Timandra è una di loro. Viene istruita fin da bambina alla filosofia, alle scienze e alla politica, oltre che a come incantare gli uomini. E il mondo degli uomini lo guarda da fuori, con distacco. Al contrario delle altre donne può muoversi liberamente ad Atene, ma non fa davvero parte della Polis, non ha alcun potere decisionale, se finirà nei libri di storia sarà in modo incidentale, come nota a pié di pagina, fatto non secondario in una società ossessionata dall'immortalità. I grandi uomini ai suoi occhi sono solo uomini, fallibili, meschini persino quelli destinati a giganteggiare nei millenni. E tuttavia anche Timandra finisce per innamorarsi, dell'uomo più controverso di Atene, Alcibiade. Condottiero cresciuto come un predestinato al punto da credersi al di sopra di ogni regola. L'uomo che forse, più di ogni altro, ha decretato la fine di Atene.
Timandra è un romanzo di estremo fascino, ma non è semplice.
Non è semplice Timandra, donna libera, fiera, in grado di discutere di filosofia con Socrate, ma pronta a lasciare tutto solo per rimanere a fianco all'uomo che si è scelta nel momento della sconfitta.
Non è semplice il contesto in cui la vicenda è calata, una sorta di ubriacatura intellettuale, simile per certi versi ad alcuni momenti del nostro rinascimento, in cui sembra che a un certo punto gli stessi pensatori perdano il contatto con la realtà, portando di fatto la città e tutto il loro mondo alla rovina. Qualcosa che affascina e spaventa, perché rimane il dubbio, non so quanto voluto dall'autore, che l'estrema libertà di pensiero non possa che condurre all'autodistruzione. 
Non è semplice, per nulla, la figura di Alcibiade, personaggio che nonostante tutto non si riesce a odiare, che non si capisce se sia troppo semplice o troppo complicato, in grado di far perdere la testa persino a Socrate. Un uomo che tutti desiderano (anche e sopratutto carnalmente) e a cui tutti addebitano ogni colpa, appena la sua fortuna gira.
Questo è quindi un romanzo meditativo, a cui avvicinarsi con la giusta predisposizione d'animo, ma che offre moltissimi spunti di riflessione.
Raccomandatissimo un bel ripasso di storia e filosofia greca, perché Timandra non si perde in spiegoni e dà per scontato che il lettore abbia presente i fatti e i personaggi (anche minori) a cui si riferisce.

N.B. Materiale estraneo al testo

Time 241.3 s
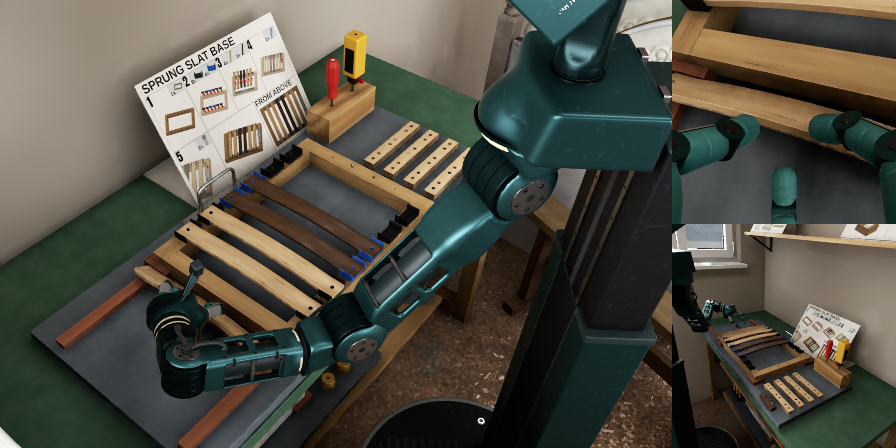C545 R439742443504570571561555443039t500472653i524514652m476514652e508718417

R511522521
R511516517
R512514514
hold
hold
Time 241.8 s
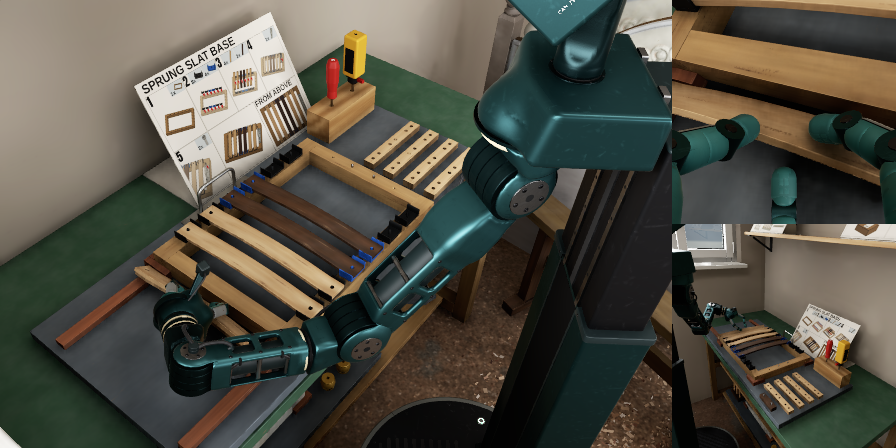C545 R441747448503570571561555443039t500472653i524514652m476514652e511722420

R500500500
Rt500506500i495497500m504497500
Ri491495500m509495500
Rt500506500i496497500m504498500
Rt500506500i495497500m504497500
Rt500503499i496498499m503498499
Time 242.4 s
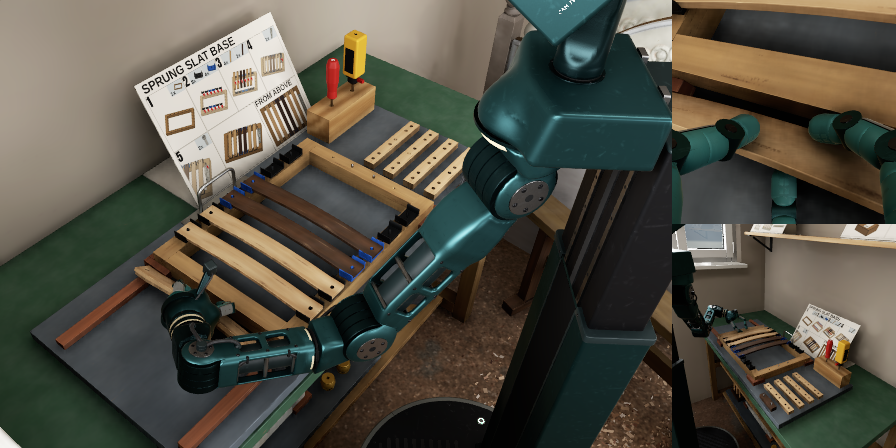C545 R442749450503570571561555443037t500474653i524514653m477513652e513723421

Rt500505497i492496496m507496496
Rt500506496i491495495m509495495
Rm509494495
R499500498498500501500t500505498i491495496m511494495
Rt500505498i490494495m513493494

La madre – Grazia Deledda (diverse edizioni disponibili)
Grazie agli audiolibri ho recuperato alcuni classici imperdibili che invece mi ero persa. Ho ascoltato Canne al vento, che mi era piaciuto, sì, ma fino a un certo punto. Con quello credevo chiusa la pratica Deledda, avevo messo la spunta all'unica donna italiana premio nobel per la letteratura con quello che pensavo un a mai più rivederci. Poi il gruppo di lettura mi ha portato a sbattere contro a La madre come a un treno in corsa. 
Ecco, questo, ho pensato ad ascolto concluso, è un capovolavoro da premio nobel.

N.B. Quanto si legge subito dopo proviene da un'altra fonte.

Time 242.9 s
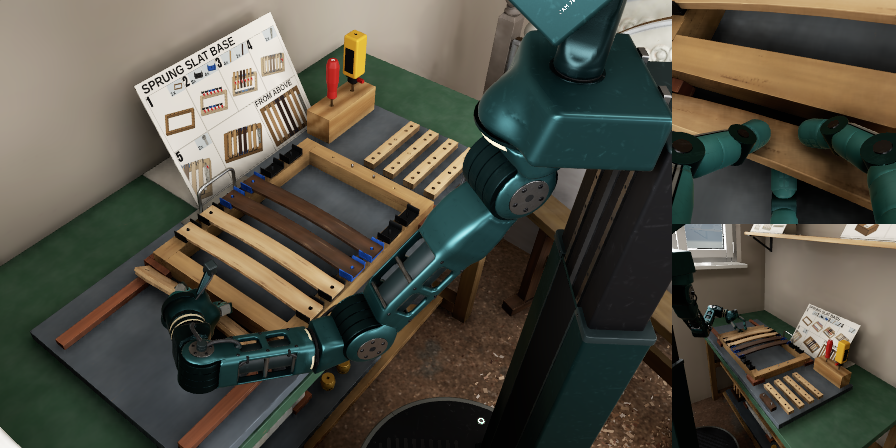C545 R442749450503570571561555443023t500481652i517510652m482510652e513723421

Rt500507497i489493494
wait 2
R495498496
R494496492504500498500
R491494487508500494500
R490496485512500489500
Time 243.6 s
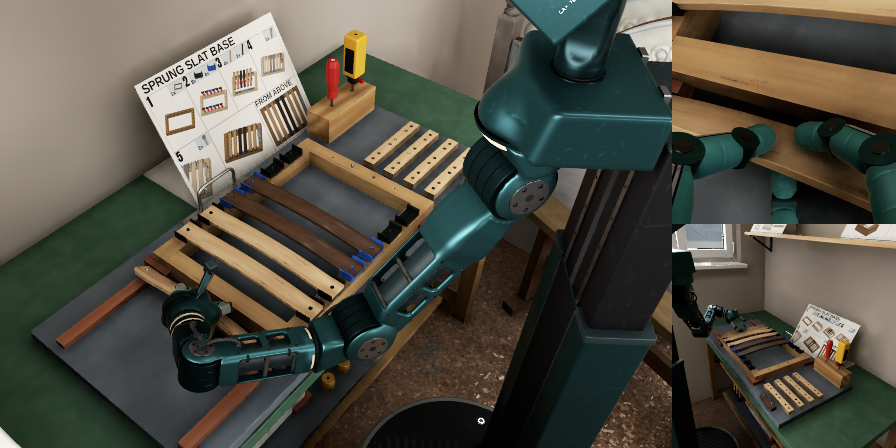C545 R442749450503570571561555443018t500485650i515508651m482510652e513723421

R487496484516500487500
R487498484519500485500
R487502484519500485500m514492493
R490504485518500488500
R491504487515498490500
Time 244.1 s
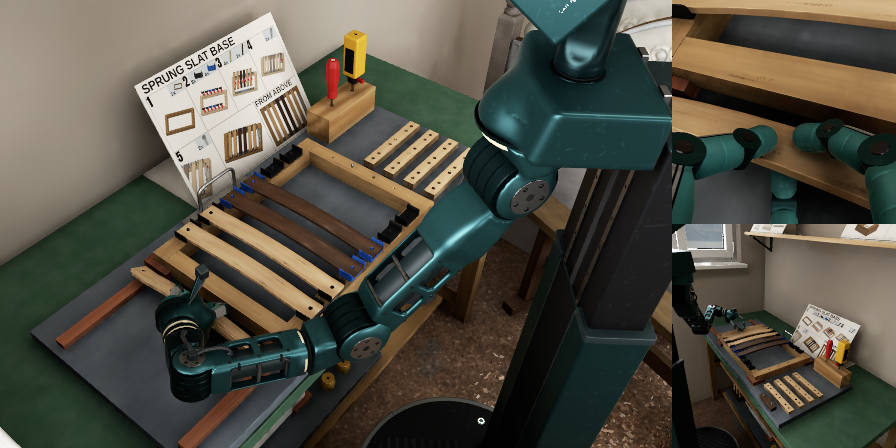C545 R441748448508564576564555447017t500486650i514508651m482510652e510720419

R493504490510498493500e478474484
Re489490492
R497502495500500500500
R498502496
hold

La madre del titolo è una donna che giganteggia per tutto il romanzo, aleggia sugli altri personaggi, si impone nell'immaginario del lettore. È una donna di origini umilissime, di fatto violentata da un vecchio parente che si è trovata a sposare. Subito vedova ha iniziato a vivere per il figlio, Paulo, che riesce a far entrare nel seminario in cui lavora come serva. Attraverso Paulo, ottiene il suo riscatto sociale. Tornare nel suo paese natale, nella Sardegna profonda di inizio secolo come la madre del parroco. Ma qui succede qualcosa di inimmaginabile per la donna. Paulo si innamora dell'unica donna nubile di buona famiglia del paese. E qui la madre entra in crisi. Perché la cosa più razionale da fare è riportare Paulo sulla retta via, perché uno scandalo in quel contesto sociale è inimmaginabile. Ma si insinua il dubbio. Non è forse degno di amare, il suo Paulo, degno di essere amato da una donna a cui non riesce a muovere davvero una critica? Ecco che nel profondo della Sardegna di inizio secolo nel cuore di una donna che non ha mai messo in dubbio le regole di una società che nei suoi confronti è sempre stata durissima, si insinua il dubbio. E il dubbio (il vento?) è l'altro grande protagonista del libro. Il dubbio che la via seguita non sia l'unica giusta, che ci sia altro, pulsioni antiche e profonde, quelle del cuore, ma anche quelle del passato, i fantasmi, a cui non ci si possa sottrarre. Un mondo che si fa di colpo più sfumato e complicato. Il tutto è raccontato in una stile estremamente cinematografico, come se fosse un enorme piano sequenza. Scopriamo così i tentennamenti di Paulo, prete per professione, senza vera fede persino quando tutti asseriscono che abbia compiuto un miracolo, l'improvviso arrogarsi di un ruolo da protagonista della donna da lui amata, i sogni ancora inconsapevoli delle conseguenze di un ragazzetto che vuole farsi prete.

Ho trovato questo romanzo estremamente moderno, sia nello stile che nei personaggi. Un dramma, alla fine, quello di Paulo, ancora attuale e quello dell'autrice uno sguardo sulla società di grande lucidità. Se non avete ancora letto questo libro, fatelo. Se non avete ancora letto Grazia Deledda scegliete questo romanzo.


Venivamo tutte per mare – Julie Otsuka, Bollati Bordighieri editore

Libro esile, ma assai particolare, questo, che regala un significato tutto nuovo alla definizione di "romanzo corale".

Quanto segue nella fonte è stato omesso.